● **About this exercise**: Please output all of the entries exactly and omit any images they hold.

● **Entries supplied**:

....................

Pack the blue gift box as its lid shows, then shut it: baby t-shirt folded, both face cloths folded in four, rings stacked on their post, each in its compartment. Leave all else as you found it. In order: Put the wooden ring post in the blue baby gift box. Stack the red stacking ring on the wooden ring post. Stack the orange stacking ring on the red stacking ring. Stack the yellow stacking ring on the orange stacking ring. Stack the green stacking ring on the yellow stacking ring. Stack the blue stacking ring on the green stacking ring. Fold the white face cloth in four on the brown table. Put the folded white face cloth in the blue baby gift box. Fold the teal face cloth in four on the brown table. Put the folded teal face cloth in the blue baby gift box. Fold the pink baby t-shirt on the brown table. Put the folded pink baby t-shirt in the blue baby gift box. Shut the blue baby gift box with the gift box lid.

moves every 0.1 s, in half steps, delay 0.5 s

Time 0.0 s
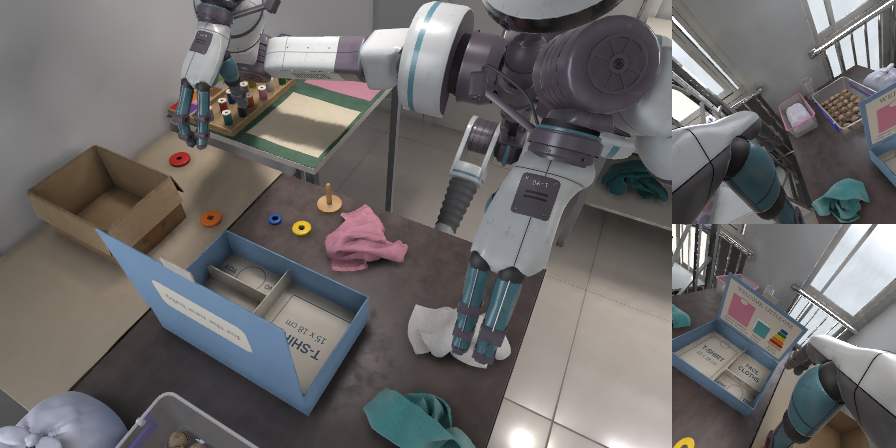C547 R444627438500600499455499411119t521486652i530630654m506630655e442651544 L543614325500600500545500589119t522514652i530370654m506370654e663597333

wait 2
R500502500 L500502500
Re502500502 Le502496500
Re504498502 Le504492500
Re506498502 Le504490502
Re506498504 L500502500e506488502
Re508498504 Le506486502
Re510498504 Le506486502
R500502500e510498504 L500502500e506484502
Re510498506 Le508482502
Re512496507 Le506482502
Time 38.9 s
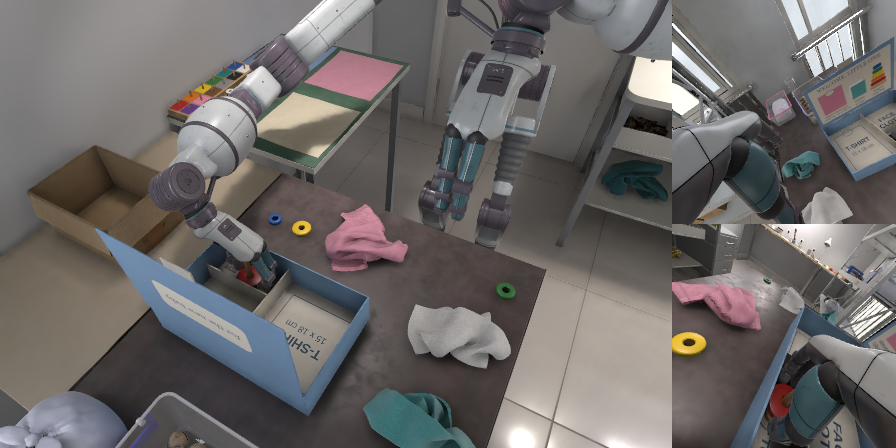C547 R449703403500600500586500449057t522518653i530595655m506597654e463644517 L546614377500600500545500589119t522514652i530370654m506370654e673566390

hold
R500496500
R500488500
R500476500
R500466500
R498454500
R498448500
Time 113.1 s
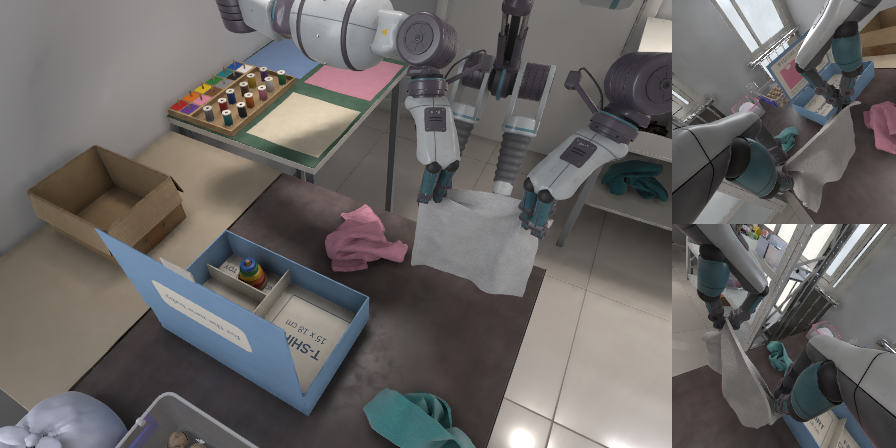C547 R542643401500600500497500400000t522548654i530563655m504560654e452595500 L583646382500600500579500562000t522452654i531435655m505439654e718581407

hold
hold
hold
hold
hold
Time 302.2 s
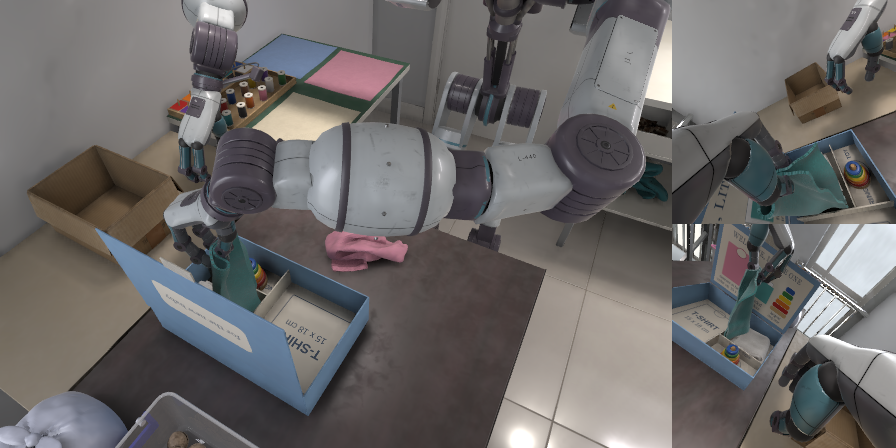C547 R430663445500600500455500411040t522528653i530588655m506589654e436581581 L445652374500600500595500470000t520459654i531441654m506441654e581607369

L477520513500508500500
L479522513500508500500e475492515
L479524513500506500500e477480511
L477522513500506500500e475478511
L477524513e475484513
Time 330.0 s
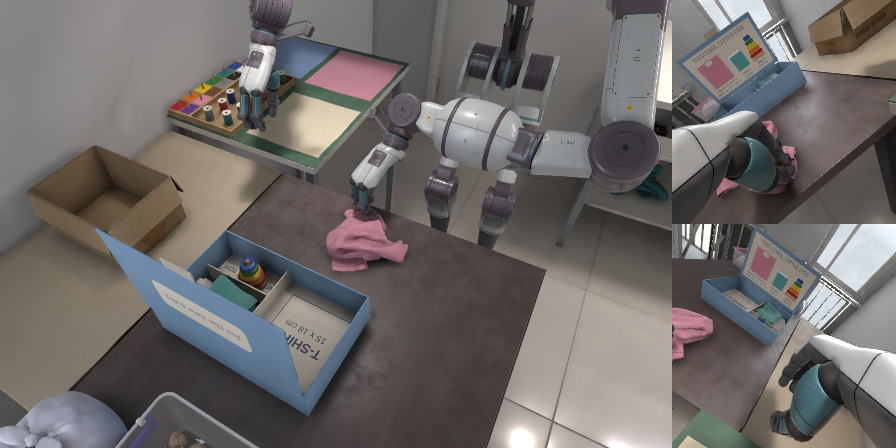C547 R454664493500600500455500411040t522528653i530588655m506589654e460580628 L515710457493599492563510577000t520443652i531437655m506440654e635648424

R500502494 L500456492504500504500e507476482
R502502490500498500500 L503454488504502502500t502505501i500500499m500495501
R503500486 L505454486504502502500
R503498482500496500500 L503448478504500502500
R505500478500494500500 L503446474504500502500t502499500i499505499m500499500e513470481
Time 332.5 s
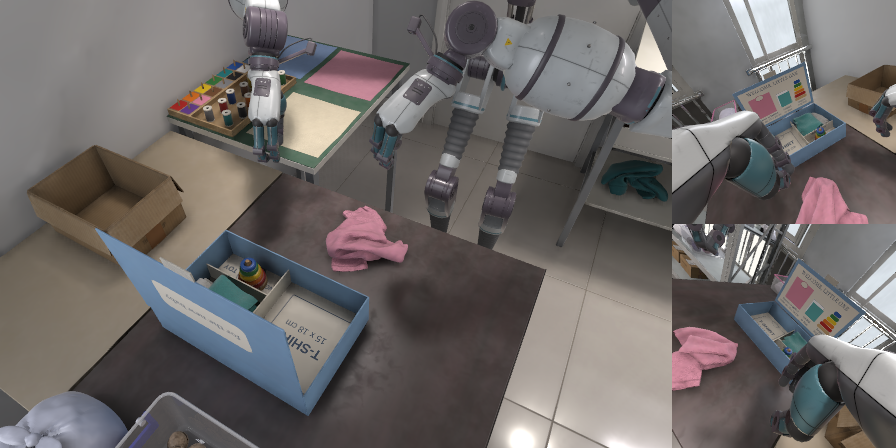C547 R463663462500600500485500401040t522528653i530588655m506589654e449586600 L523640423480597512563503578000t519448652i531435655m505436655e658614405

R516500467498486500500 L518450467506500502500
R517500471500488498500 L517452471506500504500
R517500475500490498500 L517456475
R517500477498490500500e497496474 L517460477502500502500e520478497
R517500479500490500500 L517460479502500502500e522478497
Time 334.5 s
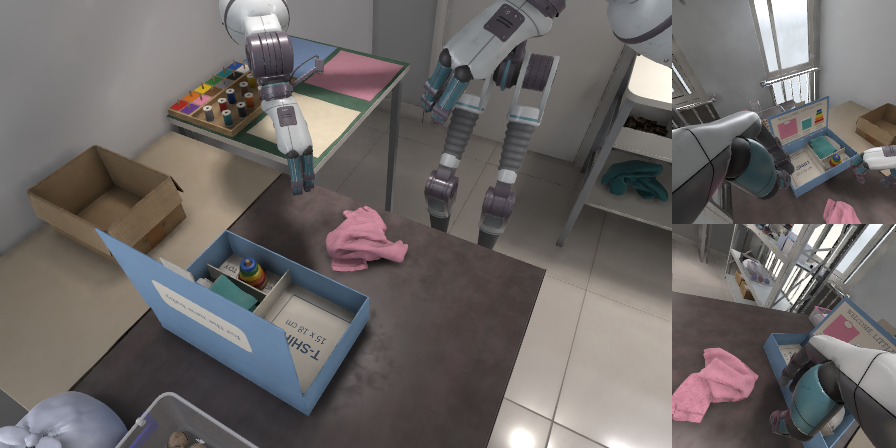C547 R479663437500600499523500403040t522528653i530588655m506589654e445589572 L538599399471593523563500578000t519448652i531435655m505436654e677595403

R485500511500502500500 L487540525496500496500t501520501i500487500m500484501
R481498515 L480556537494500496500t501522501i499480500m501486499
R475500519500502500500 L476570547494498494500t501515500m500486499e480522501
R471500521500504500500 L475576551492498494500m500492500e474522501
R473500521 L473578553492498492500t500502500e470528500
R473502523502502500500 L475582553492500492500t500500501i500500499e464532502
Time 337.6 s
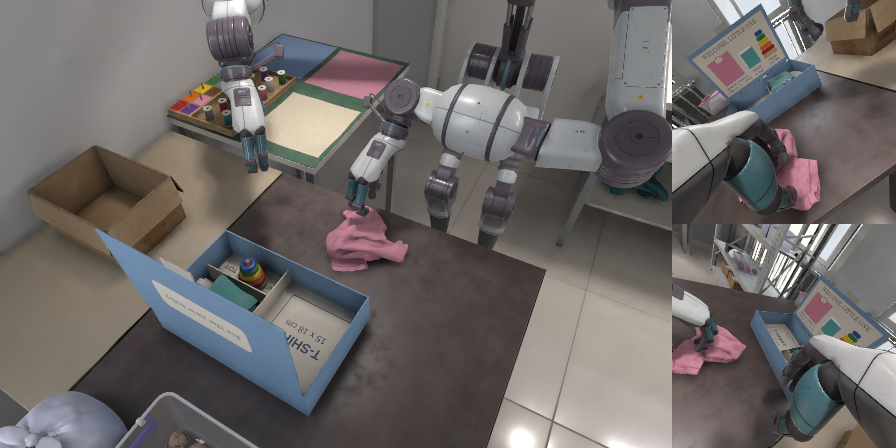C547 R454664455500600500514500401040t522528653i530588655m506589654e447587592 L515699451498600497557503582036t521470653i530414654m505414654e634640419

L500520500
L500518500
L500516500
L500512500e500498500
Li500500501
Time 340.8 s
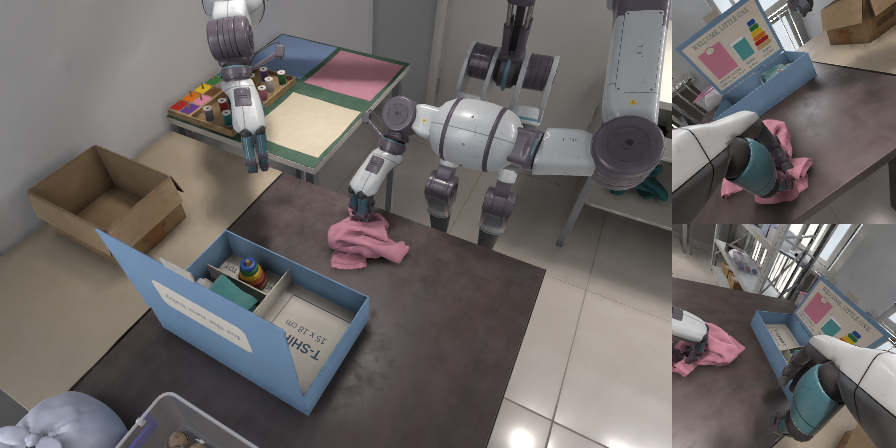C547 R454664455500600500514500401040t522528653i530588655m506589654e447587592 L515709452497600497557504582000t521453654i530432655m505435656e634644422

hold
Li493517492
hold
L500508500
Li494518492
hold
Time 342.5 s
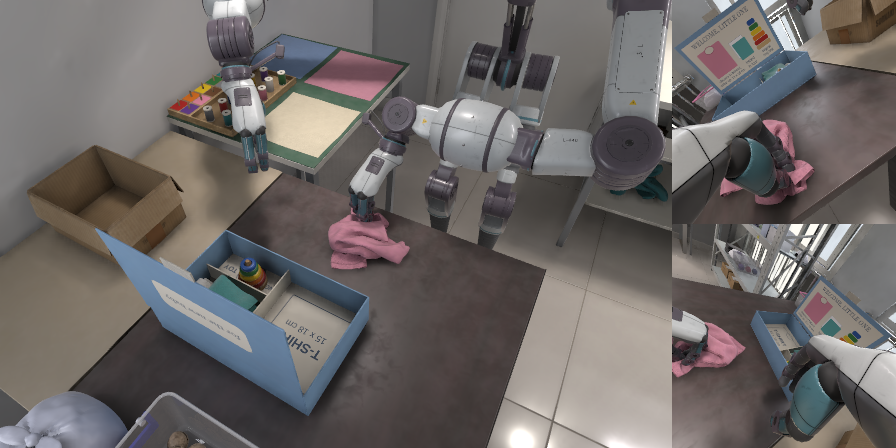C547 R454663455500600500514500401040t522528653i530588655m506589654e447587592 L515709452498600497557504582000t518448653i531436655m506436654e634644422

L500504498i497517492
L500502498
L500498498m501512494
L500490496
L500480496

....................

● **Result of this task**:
Pack the blue gift box as its lid shows, then shut it: baby t-shirt folded, both face cloths folded in four, rings stacked on their post, each in its compartment. Leave all else as you found it. In order: Put the wooden ring post in the blue baby gift box. Stack the red stacking ring on the wooden ring post. Stack the orange stacking ring on the red stacking ring. Stack the yellow stacking ring on the orange stacking ring. Stack the green stacking ring on the yellow stacking ring. Stack the blue stacking ring on the green stacking ring. Fold the white face cloth in four on the brown table. Put the folded white face cloth in the blue baby gift box. Fold the teal face cloth in four on the brown table. Put the folded teal face cloth in the blue baby gift box. Fold the pink baby t-shirt on the brown table. Put the folded pink baby t-shirt in the blue baby gift box. Shut the blue baby gift box with the gift box lid.

moves every 0.1 s, in half steps, delay 0.5 s

Time 0.0 s
C547 R444627438500600499455499411119t521486652i530630654m506630655e442651544 L543614325500600500545500589119t522514652i530370654m506370654e663597333

wait 2
R500502500 L500502500
Re502500502 Le502496500
Re504498502 Le504492500
Re506498502 Le504490502
Re506498504 L500502500e506488502
Re508498504 Le506486502
Re510498504 Le506486502
R500502500e510498504 L500502500e506484502
Re510498506 Le508482502
Re512496507 Le506482502
Time 38.9 s
C547 R449703403500600500586500449057t522518653i530595655m506597654e463644517 L546614377500600500545500589119t522514652i530370654m506370654e673566390

hold
R500496500
R500488500
R500476500
R500466500
R498454500
R498448500
Time 113.1 s
C547 R542643401500600500497500400000t522548654i530563655m504560654e452595500 L583646382500600500579500562000t522452654i531435655m505439654e718581407

hold
hold
hold
hold
hold
Time 302.2 s
C547 R430663445500600500455500411040t522528653i530588655m506589654e436581581 L445652374500600500595500470000t520459654i531441654m506441654e581607369

L477520513500508500500
L479522513500508500500e475492515
L479524513500506500500e477480511
L477522513500506500500e475478511
L477524513e475484513
Time 330.0 s
C547 R454664493500600500455500411040t522528653i530588655m506589654e460580628 L515710457493599492563510577000t520443652i531437655m506440654e635648424

R500502494 L500456492504500504500e507476482
R502502490500498500500 L503454488504502502500t502505501i500500499m500495501
R503500486 L505454486504502502500
R503498482500496500500 L503448478504500502500
R505500478500494500500 L503446474504500502500t502499500i499505499m500499500e513470481
Time 332.5 s
C547 R463663462500600500485500401040t522528653i530588655m506589654e449586600 L523640423480597512563503578000t519448652i531435655m505436655e658614405

R516500467498486500500 L518450467506500502500
R517500471500488498500 L517452471506500504500
R517500475500490498500 L517456475
R517500477498490500500e497496474 L517460477502500502500e520478497
R517500479500490500500 L517460479502500502500e522478497
Time 334.5 s
C547 R479663437500600499523500403040t522528653i530588655m506589654e445589572 L538599399471593523563500578000t519448652i531435655m505436654e677595403

R485500511500502500500 L487540525496500496500t501520501i500487500m500484501
R481498515 L480556537494500496500t501522501i499480500m501486499
R475500519500502500500 L476570547494498494500t501515500m500486499e480522501
R471500521500504500500 L475576551492498494500m500492500e474522501
R473500521 L473578553492498492500t500502500e470528500
R473502523502502500500 L475582553492500492500t500500501i500500499e464532502
Time 337.6 s
C547 R454664455500600500514500401040t522528653i530588655m506589654e447587592 L515699451498600497557503582036t521470653i530414654m505414654e634640419

L500520500
L500518500
L500516500
L500512500e500498500
Li500500501
Time 340.8 s
C547 R454664455500600500514500401040t522528653i530588655m506589654e447587592 L515709452497600497557504582000t521453654i530432655m505435656e634644422

hold
Li493517492
hold
L500508500
Li494518492
hold
Time 342.5 s
C547 R454663455500600500514500401040t522528653i530588655m506589654e447587592 L515709452498600497557504582000t518448653i531436655m506436654e634644422

L500504498i497517492
L500502498
L500498498m501512494
L500490496
L500480496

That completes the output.